When was the last time you paid for something with cash?
I mean actual notes or coins: have you reached into your wallet and pulled out a note to pay somebody recently?
I bet you are doing it less and less.
During the pandemic, we practically stopped using paper money (ATM use is down a third in the last three years).
And increasingly, we are relying on cards and phones to make transactions.
Money is changing.
Technology is disrupting the way we transact with one another.
And one of the key drivers for this story is the emergence and popularity of cryptocurrencies.
Australia launches a digital currency
Take the news that Australia’s central bank is launching its own digital currency.
For the next year, the cental bank is going to issue this currency through commercial banks in the hope of modernising their financial system.
Why now?
Well in the last few years, the Australian central bank has watched as cryptocurrencies exploded in popularity.
And it probably spooked them.
A recent Australian Securities and Investments Commission report on investor behaviour found that cryptocurrencies are second only to Australian shares as the most common asset that people hold in that country.
In terms of the value of the holdings, cryptos are now on a par with residential investment properties.
And so, understandably, the central bank wants a piece of the action.
They see that crypto is fast achieving mainstream adoption, and that they need to catch up.
Fast, cheap and easy to track
What they are proposing is a “Central Bank Digital Currency” or a CBDC.
This is very different from a cryptocurrency such as Bitcoin.
A CBDC is controlled by a central bank.
While Bitcoin is decentralised (there is no single point of control).
Both forms of payment are fast and cheap: allowing two parties to transfer huge sums of money, seamlessly, without a middleman.
The key difference is the point of control.
There’s two basic models.
The “Maximalist” model sees a government directly issue a digital currency directly to the populace through your phone or bank account.
In this model, you cut out commercial banks entirely.
It’s a radically new kind way of issuing and overseeing money.
Source: Bankless
Then there’s the Minimalist model.
In this model, the central bank will work through intermediaries such as banks and payment companies.
It’s a slight change on the existing system.
Right now, there are 91 central banks across the world experimenting with projects like these.
That includes the Bank of England and it’s “Britcoin” project.
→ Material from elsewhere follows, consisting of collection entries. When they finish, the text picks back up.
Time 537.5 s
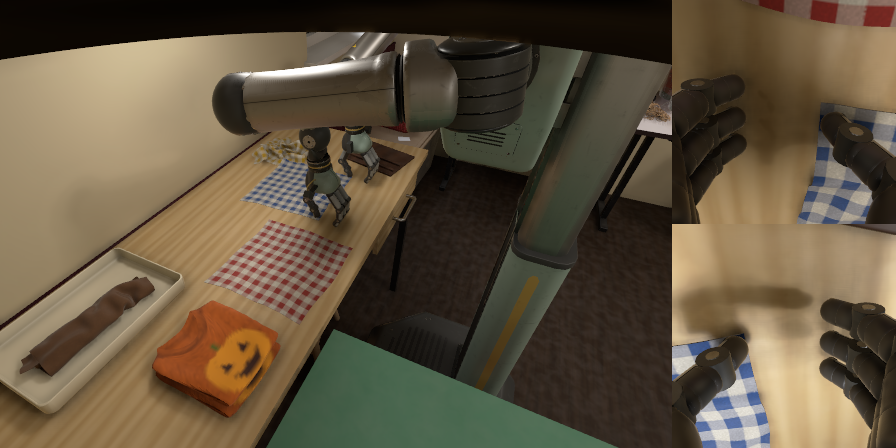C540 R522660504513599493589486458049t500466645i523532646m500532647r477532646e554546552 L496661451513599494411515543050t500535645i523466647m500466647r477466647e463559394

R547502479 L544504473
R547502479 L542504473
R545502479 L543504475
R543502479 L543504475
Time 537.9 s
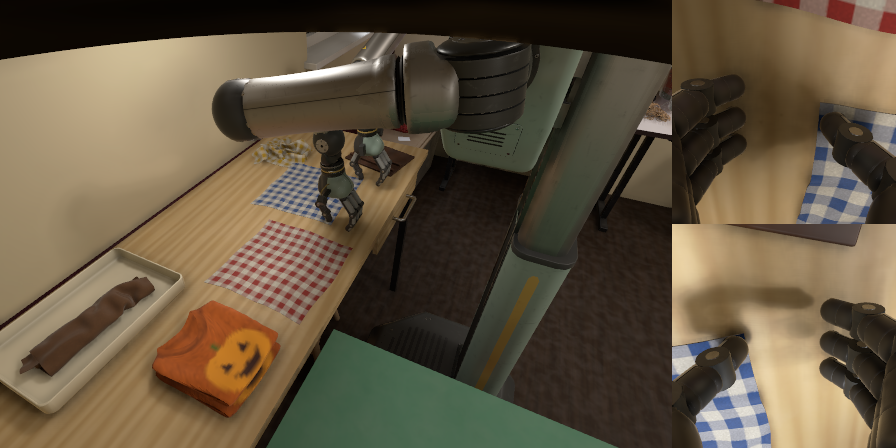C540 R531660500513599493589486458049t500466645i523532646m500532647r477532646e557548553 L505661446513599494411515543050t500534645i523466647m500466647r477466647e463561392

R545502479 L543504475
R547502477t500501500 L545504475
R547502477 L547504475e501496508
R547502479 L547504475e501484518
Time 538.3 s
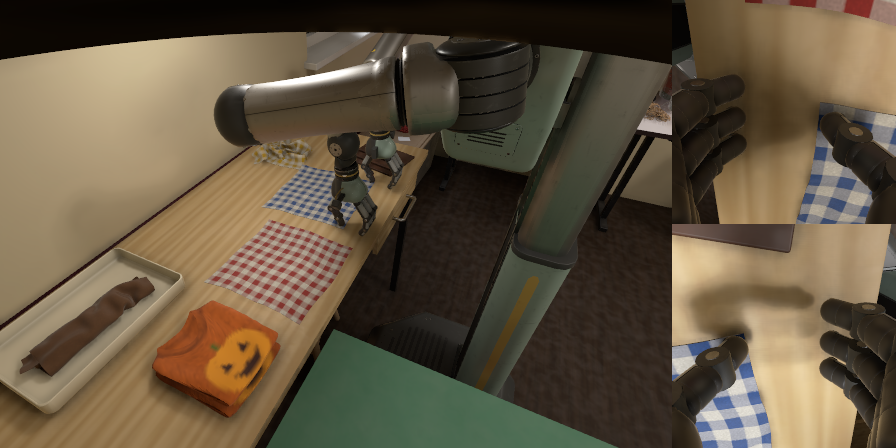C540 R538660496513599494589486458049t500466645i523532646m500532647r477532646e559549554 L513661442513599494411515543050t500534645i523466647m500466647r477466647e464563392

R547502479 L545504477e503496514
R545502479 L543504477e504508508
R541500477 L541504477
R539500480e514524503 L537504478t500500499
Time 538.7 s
And also the People’s Bank of China, which has pushed for a Digital Yuan.
What they won’t say publicly is that CBDC’s are a great way to collect information.
That’s because a digital currency is easily tracked.
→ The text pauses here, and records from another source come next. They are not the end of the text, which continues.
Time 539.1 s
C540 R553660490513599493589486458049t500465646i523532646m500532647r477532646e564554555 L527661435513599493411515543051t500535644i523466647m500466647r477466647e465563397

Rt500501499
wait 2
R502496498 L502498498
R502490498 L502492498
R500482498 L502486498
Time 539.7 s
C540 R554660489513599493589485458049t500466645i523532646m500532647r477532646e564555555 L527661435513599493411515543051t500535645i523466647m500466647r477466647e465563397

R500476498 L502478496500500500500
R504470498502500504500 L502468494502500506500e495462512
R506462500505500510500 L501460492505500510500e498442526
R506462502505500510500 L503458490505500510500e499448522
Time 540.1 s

Every time you use a digital currency, the transaction is logged on the blockchain.
And so these currencies will allow central banks to keep tabs on exchanges, on taxes, on illegal activities… on all sorts of things.
As Bankless point out:
“CBDCs are fundamentally different from cryptocurrencies like Bitcoin and Ethereum — in fact, they’re diametrically opposed.
CBDCs exist on centralized ledgers surveilled and controlled by central banking institutions and government bodies.
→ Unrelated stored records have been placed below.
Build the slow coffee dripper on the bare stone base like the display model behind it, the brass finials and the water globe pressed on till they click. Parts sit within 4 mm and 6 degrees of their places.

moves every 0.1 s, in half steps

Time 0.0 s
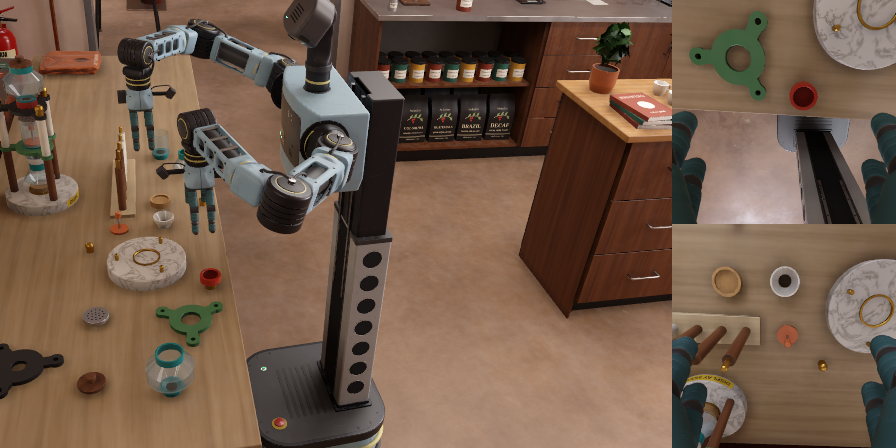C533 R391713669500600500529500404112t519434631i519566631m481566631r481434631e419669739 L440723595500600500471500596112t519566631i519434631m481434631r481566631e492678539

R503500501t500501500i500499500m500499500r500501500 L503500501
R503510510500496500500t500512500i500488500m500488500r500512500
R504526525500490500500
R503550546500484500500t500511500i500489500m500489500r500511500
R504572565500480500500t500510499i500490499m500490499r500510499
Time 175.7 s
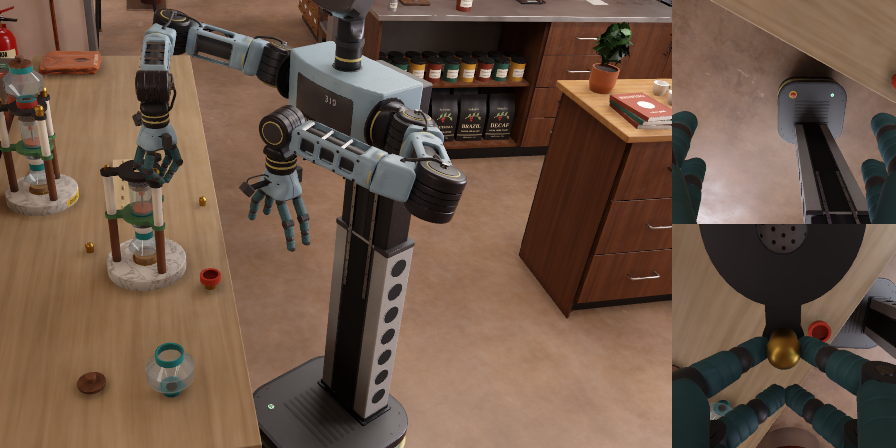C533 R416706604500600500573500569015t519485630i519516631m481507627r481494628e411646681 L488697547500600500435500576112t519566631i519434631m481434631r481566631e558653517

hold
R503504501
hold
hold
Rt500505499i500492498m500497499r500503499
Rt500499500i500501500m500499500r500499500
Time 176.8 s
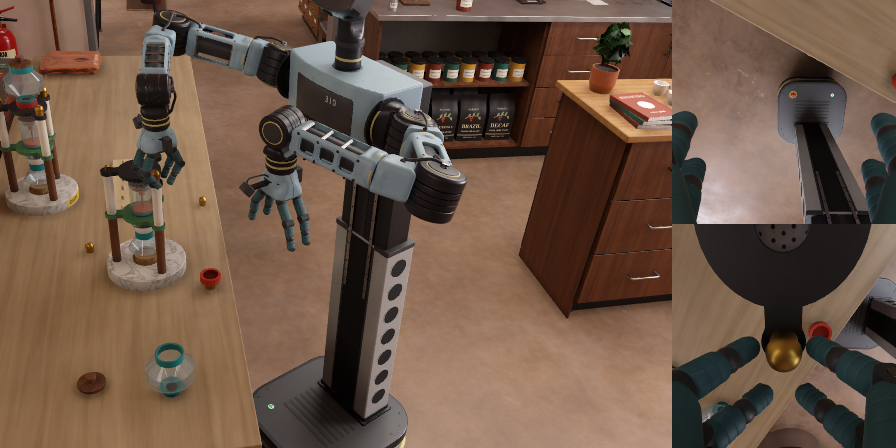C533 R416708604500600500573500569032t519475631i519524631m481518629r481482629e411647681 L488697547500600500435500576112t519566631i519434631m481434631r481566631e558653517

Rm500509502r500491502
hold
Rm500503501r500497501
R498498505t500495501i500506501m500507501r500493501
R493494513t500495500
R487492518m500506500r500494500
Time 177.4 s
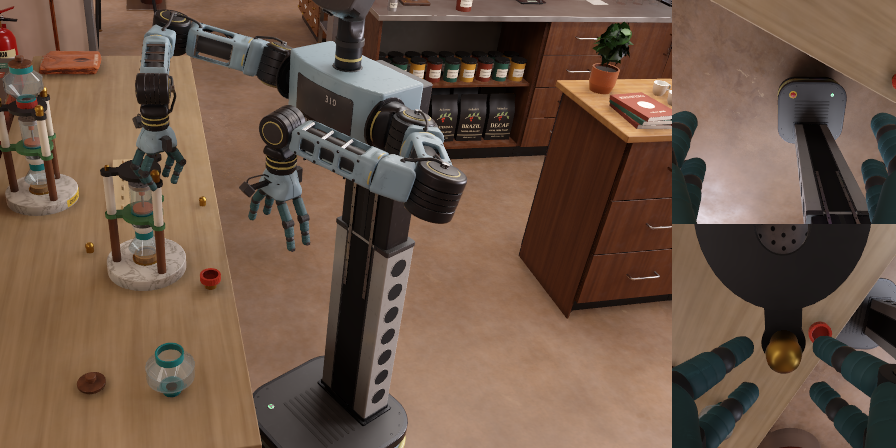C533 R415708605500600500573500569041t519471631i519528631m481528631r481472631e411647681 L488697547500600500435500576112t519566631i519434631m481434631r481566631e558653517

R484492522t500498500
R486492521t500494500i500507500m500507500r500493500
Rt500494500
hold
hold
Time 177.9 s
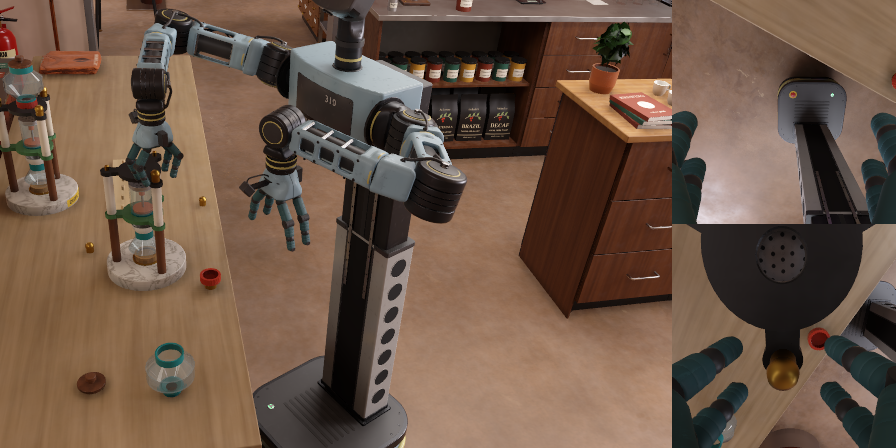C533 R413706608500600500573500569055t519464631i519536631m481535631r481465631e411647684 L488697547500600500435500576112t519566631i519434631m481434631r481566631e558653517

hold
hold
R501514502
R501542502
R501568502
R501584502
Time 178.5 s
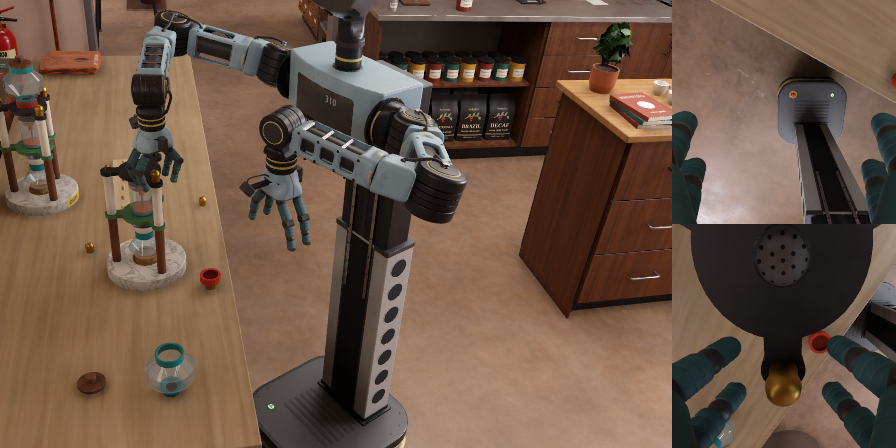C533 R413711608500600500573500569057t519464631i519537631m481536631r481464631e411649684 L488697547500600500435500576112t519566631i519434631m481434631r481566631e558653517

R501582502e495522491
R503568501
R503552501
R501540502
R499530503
Crypto means decentralization, while CBDCs necessitate a consolidation of control over finance by central banks.
Whatsmore, the programmability of CBDCs permits governments to track movements of currency from its origin…reverse transactions… even set and revoke arbitrary rules.”
Key Takeaway
It sounds scary.
But there is one more thing to consider here: competition.
The fact is that CBDC’s will compete with a host of already very popular cryptocurrencies.
For example, they will compete with Bitcoin, who’s network is growing at an annual rate of 113%.
At the current page of adoption, Bitcoin will have 1 billion users by 2024 and 4 billion users by 2030.
CBDC’s will also compete with stablecoins: cryptocurrencies whose price is nominally “pegged” to a stable asset such as the U.S. dollar.
These decentralised currencies already solve a lot of the problems of CBDC: they are fast, cheap and, depending on how they are designed, stable in price.
Since 2021, the total stablecoin circulating supply has seen an exponential growth of 534% from ~$29B to ~$155B today.
And increasingly we will see projects where money is created by an even wider variety of authorities.
That includes cities, companies…communities of every description.
This is the future that fintech expert David Birch has been predicting for years.
“We should set ourselves up for a world in which there are hundreds, thousands or even millions of kinds of money,” says Birch in his book Before Babylon, Beyond Bitcoin.
Your phone will show you the price of a latte in London Loot but transfer money in California Cabbage, Apple Apples and SF Parking Permits.”
At Vanguard, we believe we are entering a period that will change the way we think of money.
It might sound scary… but it’s also fascinating, and exciting and provides us with all sorts of investment opportunities.
We’ll keep track of the best ones here.